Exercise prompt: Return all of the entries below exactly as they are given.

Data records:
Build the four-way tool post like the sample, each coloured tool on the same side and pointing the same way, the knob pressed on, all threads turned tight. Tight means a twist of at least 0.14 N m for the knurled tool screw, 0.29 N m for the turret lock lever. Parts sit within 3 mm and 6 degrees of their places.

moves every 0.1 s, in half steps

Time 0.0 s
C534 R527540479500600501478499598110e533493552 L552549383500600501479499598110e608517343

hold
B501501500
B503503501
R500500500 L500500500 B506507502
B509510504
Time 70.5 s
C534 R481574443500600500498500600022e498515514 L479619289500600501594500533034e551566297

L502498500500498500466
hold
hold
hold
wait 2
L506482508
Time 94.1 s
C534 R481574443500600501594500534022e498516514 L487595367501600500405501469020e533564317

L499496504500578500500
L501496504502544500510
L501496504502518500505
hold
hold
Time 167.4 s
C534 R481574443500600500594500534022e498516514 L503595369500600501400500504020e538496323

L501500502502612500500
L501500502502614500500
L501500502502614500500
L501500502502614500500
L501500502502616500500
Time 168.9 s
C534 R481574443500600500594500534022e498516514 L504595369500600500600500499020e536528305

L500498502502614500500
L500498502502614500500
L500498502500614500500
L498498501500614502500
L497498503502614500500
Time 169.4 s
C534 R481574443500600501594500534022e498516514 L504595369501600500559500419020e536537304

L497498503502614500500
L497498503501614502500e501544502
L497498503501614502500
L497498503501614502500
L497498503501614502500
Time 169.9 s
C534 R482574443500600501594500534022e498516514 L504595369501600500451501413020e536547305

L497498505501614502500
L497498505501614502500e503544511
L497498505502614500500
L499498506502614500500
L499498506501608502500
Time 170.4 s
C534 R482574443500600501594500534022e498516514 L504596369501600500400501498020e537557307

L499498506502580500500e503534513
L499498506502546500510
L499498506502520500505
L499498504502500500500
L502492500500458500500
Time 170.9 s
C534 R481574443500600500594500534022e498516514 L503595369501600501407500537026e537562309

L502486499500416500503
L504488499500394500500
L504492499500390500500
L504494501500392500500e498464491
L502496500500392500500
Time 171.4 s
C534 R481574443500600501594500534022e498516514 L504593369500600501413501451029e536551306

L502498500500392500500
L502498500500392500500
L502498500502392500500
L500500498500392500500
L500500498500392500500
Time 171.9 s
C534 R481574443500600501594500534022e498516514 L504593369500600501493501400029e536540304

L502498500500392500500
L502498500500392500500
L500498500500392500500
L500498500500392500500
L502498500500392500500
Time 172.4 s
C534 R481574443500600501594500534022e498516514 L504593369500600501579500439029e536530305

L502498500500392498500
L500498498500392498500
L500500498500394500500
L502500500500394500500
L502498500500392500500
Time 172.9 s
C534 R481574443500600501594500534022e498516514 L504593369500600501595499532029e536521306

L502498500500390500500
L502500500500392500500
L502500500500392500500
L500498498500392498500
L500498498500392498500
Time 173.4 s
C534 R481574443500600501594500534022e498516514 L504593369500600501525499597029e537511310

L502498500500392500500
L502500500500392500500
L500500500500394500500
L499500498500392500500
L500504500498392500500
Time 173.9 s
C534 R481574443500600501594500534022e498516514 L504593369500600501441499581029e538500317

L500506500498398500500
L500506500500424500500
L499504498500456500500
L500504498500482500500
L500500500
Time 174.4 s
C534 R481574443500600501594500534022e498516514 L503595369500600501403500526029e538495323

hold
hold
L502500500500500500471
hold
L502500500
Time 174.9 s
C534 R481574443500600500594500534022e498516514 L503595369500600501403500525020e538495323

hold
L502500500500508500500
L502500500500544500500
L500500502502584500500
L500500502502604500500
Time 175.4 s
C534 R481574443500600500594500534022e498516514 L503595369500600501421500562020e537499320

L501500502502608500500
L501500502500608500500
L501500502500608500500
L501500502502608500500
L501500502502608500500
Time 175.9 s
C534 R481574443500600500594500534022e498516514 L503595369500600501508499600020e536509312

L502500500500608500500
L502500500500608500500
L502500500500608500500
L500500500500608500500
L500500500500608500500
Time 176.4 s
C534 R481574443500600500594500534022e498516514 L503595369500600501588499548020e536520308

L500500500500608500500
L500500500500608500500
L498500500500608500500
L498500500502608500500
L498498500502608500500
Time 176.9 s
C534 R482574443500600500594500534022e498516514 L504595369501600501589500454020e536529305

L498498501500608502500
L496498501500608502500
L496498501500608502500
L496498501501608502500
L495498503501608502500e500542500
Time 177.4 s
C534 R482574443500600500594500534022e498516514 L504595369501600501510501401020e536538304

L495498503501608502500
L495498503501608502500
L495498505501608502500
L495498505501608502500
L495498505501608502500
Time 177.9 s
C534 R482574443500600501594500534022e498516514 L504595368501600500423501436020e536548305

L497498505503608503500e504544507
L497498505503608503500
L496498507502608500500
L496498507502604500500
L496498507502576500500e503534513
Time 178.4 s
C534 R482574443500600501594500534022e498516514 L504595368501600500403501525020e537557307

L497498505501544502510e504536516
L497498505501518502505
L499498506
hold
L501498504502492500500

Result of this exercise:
Build the four-way tool post like the sample, each coloured tool on the same side and pointing the same way, the knob pressed on, all threads turned tight. Tight means a twist of at least 0.14 N m for the knurled tool screw, 0.29 N m for the turret lock lever. Parts sit within 3 mm and 6 degrees of their places.

moves every 0.1 s, in half steps

Time 0.0 s
C534 R527540479500600501478499598110e533493552 L552549383500600501479499598110e608517343

hold
B501501500
B503503501
R500500500 L500500500 B506507502
B509510504
Time 70.5 s
C534 R481574443500600500498500600022e498515514 L479619289500600501594500533034e551566297

L502498500500498500466
hold
hold
hold
wait 2
L506482508
Time 94.1 s
C534 R481574443500600501594500534022e498516514 L487595367501600500405501469020e533564317

L499496504500578500500
L501496504502544500510
L501496504502518500505
hold
hold
Time 167.4 s
C534 R481574443500600500594500534022e498516514 L503595369500600501400500504020e538496323

L501500502502612500500
L501500502502614500500
L501500502502614500500
L501500502502614500500
L501500502502616500500
Time 168.9 s
C534 R481574443500600500594500534022e498516514 L504595369500600500600500499020e536528305

L500498502502614500500
L500498502502614500500
L500498502500614500500
L498498501500614502500
L497498503502614500500
Time 169.4 s
C534 R481574443500600501594500534022e498516514 L504595369501600500559500419020e536537304

L497498503502614500500
L497498503501614502500e501544502
L497498503501614502500
L497498503501614502500
L497498503501614502500
Time 169.9 s
C534 R482574443500600501594500534022e498516514 L504595369501600500451501413020e536547305

L497498505501614502500
L497498505501614502500e503544511
L497498505502614500500
L499498506502614500500
L499498506501608502500
Time 170.4 s
C534 R482574443500600501594500534022e498516514 L504596369501600500400501498020e537557307

L499498506502580500500e503534513
L499498506502546500510
L499498506502520500505
L499498504502500500500
L502492500500458500500
Time 170.9 s
C534 R481574443500600500594500534022e498516514 L503595369501600501407500537026e537562309

L502486499500416500503
L504488499500394500500
L504492499500390500500
L504494501500392500500e498464491
L502496500500392500500
Time 171.4 s
C534 R481574443500600501594500534022e498516514 L504593369500600501413501451029e536551306

L502498500500392500500
L502498500500392500500
L502498500502392500500
L500500498500392500500
L500500498500392500500
Time 171.9 s
C534 R481574443500600501594500534022e498516514 L504593369500600501493501400029e536540304

L502498500500392500500
L502498500500392500500
L500498500500392500500
L500498500500392500500
L502498500500392500500
Time 172.4 s
C534 R481574443500600501594500534022e498516514 L504593369500600501579500439029e536530305

L502498500500392498500
L500498498500392498500
L500500498500394500500
L502500500500394500500
L502498500500392500500
Time 172.9 s
C534 R481574443500600501594500534022e498516514 L504593369500600501595499532029e536521306

L502498500500390500500
L502500500500392500500
L502500500500392500500
L500498498500392498500
L500498498500392498500
Time 173.4 s
C534 R481574443500600501594500534022e498516514 L504593369500600501525499597029e537511310

L502498500500392500500
L502500500500392500500
L500500500500394500500
L499500498500392500500
L500504500498392500500
Time 173.9 s
C534 R481574443500600501594500534022e498516514 L504593369500600501441499581029e538500317

L500506500498398500500
L500506500500424500500
L499504498500456500500
L500504498500482500500
L500500500
Time 174.4 s
C534 R481574443500600501594500534022e498516514 L503595369500600501403500526029e538495323

hold
hold
L502500500500500500471
hold
L502500500
Time 174.9 s
C534 R481574443500600500594500534022e498516514 L503595369500600501403500525020e538495323

hold
L502500500500508500500
L502500500500544500500
L500500502502584500500
L500500502502604500500
Time 175.4 s
C534 R481574443500600500594500534022e498516514 L503595369500600501421500562020e537499320

L501500502502608500500
L501500502500608500500
L501500502500608500500
L501500502502608500500
L501500502502608500500
Time 175.9 s
C534 R481574443500600500594500534022e498516514 L503595369500600501508499600020e536509312

L502500500500608500500
L502500500500608500500
L502500500500608500500
L500500500500608500500
L500500500500608500500
Time 176.4 s
C534 R481574443500600500594500534022e498516514 L503595369500600501588499548020e536520308

L500500500500608500500
L500500500500608500500
L498500500500608500500
L498500500502608500500
L498498500502608500500
Time 176.9 s
C534 R482574443500600500594500534022e498516514 L504595369501600501589500454020e536529305

L498498501500608502500
L496498501500608502500
L496498501500608502500
L496498501501608502500
L495498503501608502500e500542500
Time 177.4 s
C534 R482574443500600500594500534022e498516514 L504595369501600501510501401020e536538304

L495498503501608502500
L495498503501608502500
L495498505501608502500
L495498505501608502500
L495498505501608502500
Time 177.9 s
C534 R482574443500600501594500534022e498516514 L504595368501600500423501436020e536548305

L497498505503608503500e504544507
L497498505503608503500
L496498507502608500500
L496498507502604500500
L496498507502576500500e503534513
Time 178.4 s
C534 R482574443500600501594500534022e498516514 L504595368501600500403501525020e537557307

L497498505501544502510e504536516
L497498505501518502505
L499498506
hold
L501498504502492500500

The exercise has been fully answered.